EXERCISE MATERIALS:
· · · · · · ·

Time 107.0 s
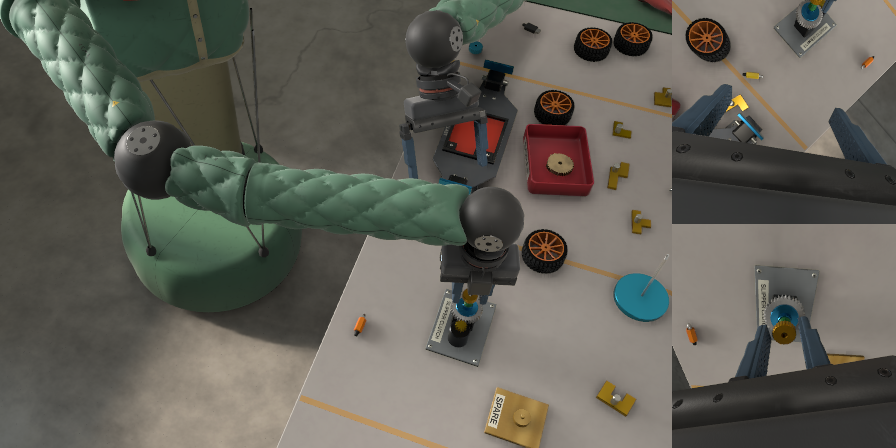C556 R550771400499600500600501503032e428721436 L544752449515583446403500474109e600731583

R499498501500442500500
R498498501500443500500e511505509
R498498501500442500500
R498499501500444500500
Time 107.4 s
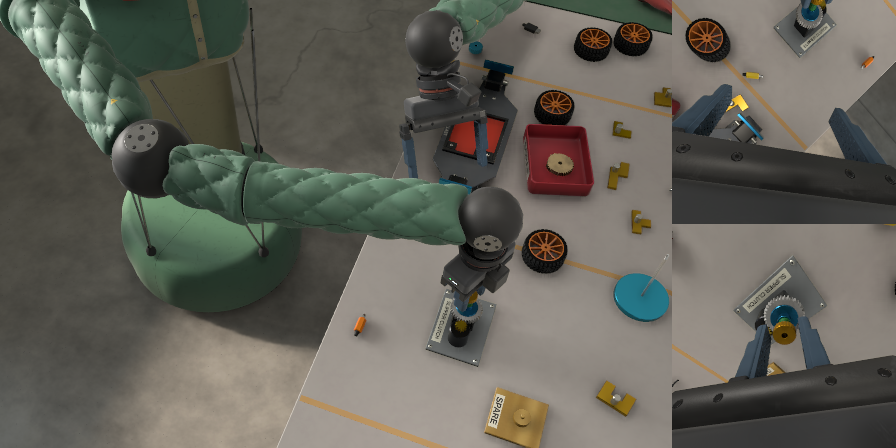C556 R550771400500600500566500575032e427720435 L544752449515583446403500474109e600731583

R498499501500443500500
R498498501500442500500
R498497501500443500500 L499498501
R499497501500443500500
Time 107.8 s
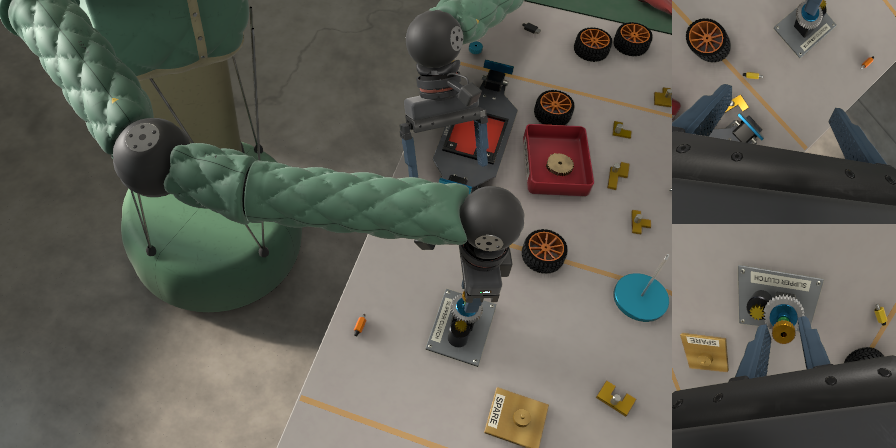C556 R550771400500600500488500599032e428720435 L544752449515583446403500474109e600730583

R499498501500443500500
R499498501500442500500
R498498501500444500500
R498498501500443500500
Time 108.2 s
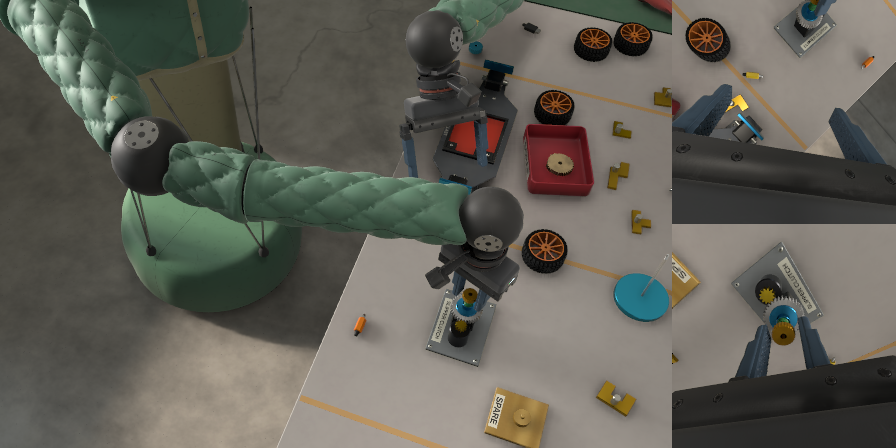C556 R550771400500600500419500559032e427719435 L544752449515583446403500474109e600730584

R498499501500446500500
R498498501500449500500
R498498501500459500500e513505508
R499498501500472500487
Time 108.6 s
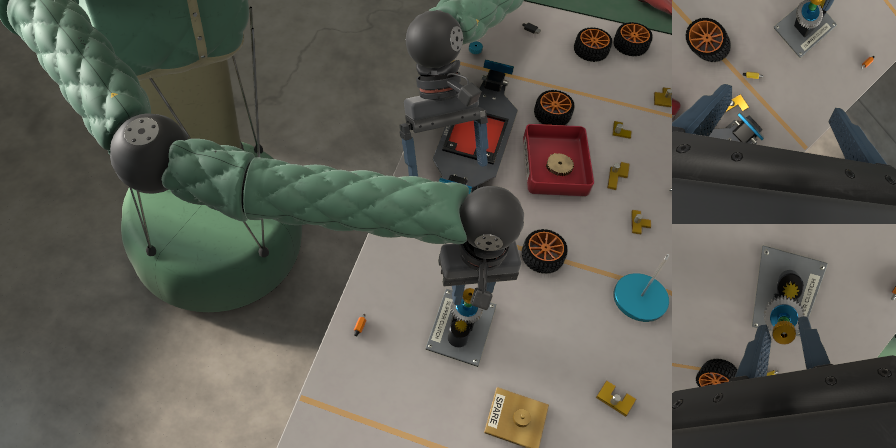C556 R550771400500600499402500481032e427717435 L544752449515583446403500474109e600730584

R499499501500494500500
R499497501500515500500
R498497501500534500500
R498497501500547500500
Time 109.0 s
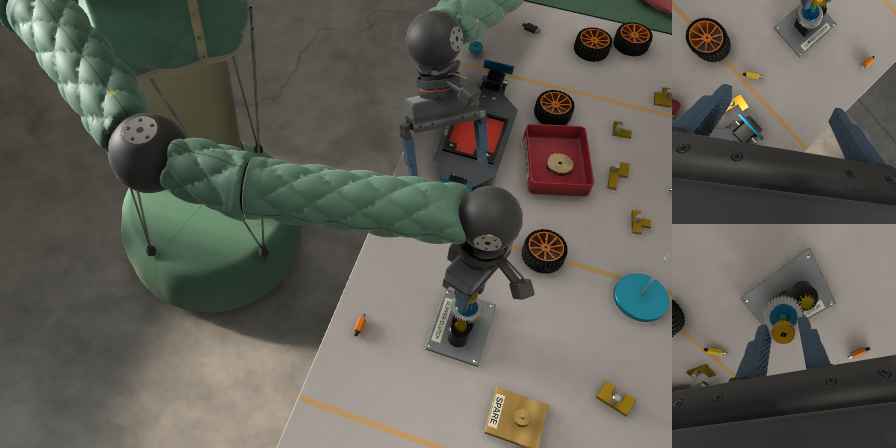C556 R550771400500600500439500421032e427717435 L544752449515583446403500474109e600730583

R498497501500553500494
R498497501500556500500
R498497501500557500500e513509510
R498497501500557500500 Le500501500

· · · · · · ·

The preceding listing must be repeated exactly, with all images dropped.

Time 107.0 s
C556 R550771400499600500600501503032e428721436 L544752449515583446403500474109e600731583

R499498501500442500500
R498498501500443500500e511505509
R498498501500442500500
R498499501500444500500
Time 107.4 s
C556 R550771400500600500566500575032e427720435 L544752449515583446403500474109e600731583

R498499501500443500500
R498498501500442500500
R498497501500443500500 L499498501
R499497501500443500500
Time 107.8 s
C556 R550771400500600500488500599032e428720435 L544752449515583446403500474109e600730583

R499498501500443500500
R499498501500442500500
R498498501500444500500
R498498501500443500500
Time 108.2 s
C556 R550771400500600500419500559032e427719435 L544752449515583446403500474109e600730584

R498499501500446500500
R498498501500449500500
R498498501500459500500e513505508
R499498501500472500487
Time 108.6 s
C556 R550771400500600499402500481032e427717435 L544752449515583446403500474109e600730584

R499499501500494500500
R499497501500515500500
R498497501500534500500
R498497501500547500500
Time 109.0 s
C556 R550771400500600500439500421032e427717435 L544752449515583446403500474109e600730583

R498497501500553500494
R498497501500556500500
R498497501500557500500e513509510
R498497501500557500500 Le500501500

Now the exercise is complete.